O assassinato de Sá atraiu grande atenção da imprensa brasileira e foi considerado solucionado em 50 dias. Em contrapartida, o assassinato de Randolfo permanece sob investigação e pouco chegou aos noticiários, segundo Moreira, presidente da Abraji. Ao contrário de Sá, Randolfo não trabalhava para um grande jornal e não tinha conexões políticas de peso. Ele também vivia em uma cidade muito menor, Vassouras, no estado do Rio de Janeiro, onde era fundador, editor-chefe e o principal blogueiro do site de noticias Vassouras na Net.
Como muitos jornalistas de internet independentes, Randolfo se sustentava com a venda de publicidade em seu site para empresas locais, de acordo com Wilians Renato dos Santos, repórter policial para a RBP Rádio, na cidade de Barra do Piraí, onde Randolfo foi assassinato. Em suas postagens, Randolfo frequentemente acusava funcionários locais de corrupção e havia noticiado sobre uma suposta rede de assassinos de aluguel liderada por um ex-chefe de polícia de Vassouras. “Ele desafiava todo mundo”, disse Santos. “Denunciava crimes. Ele pôs muita gente em uma situação difícil, e queriam silenciá-lo.”

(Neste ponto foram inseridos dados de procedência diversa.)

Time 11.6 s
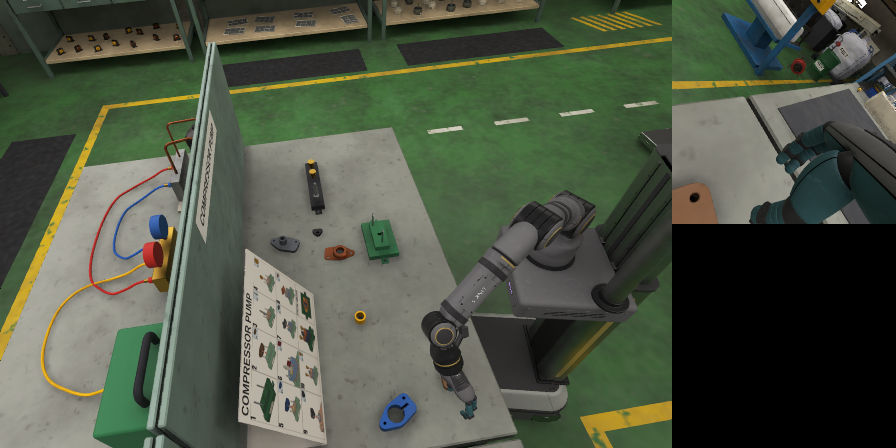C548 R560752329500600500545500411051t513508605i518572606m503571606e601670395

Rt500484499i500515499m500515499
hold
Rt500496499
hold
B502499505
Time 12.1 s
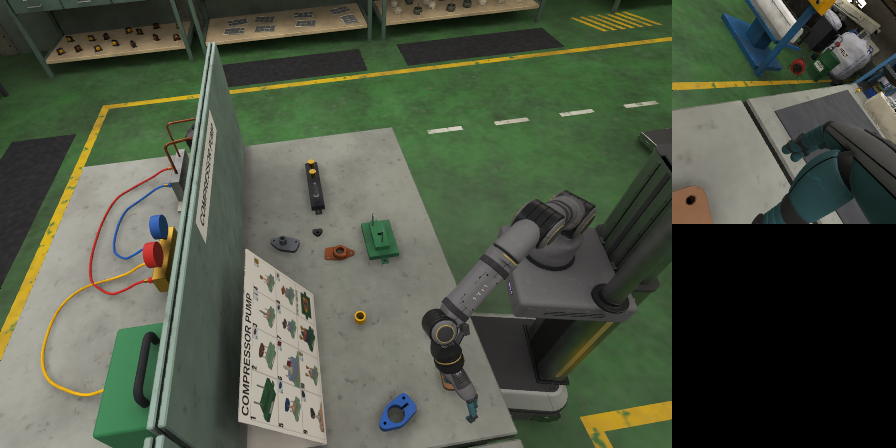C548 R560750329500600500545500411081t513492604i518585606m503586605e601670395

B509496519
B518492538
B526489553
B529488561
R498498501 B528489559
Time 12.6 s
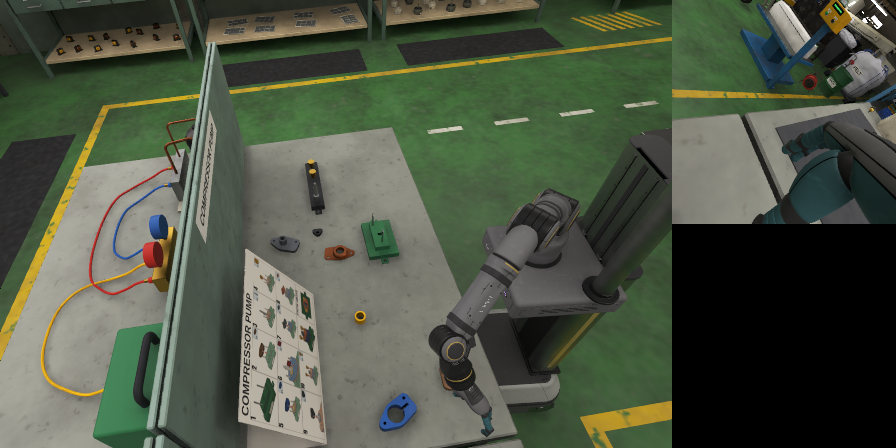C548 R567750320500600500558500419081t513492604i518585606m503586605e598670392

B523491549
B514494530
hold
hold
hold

Ele descreveu Randolfo como um repórter honesto e ético. J. C. Moreira, amigo de Randolfo e presidente do sindicato dos jornalistas, disse que o blogueiro proclamava com frequência: “Ninguém pode me comprar”. Mas o chefe de polícia de Barra do Piraí, José Mário Salomão de Omena, contou ao CPJ que Randolfo também publicou boatos e investigou a vida pessoal de funcionários públicos, até escrevendo sobre seus casos extraconjugais. “Ele era como um franco-atirador desarmado. Não tinha limites”, disse Omena, que não era um dos alvos das investigações de Randolfo.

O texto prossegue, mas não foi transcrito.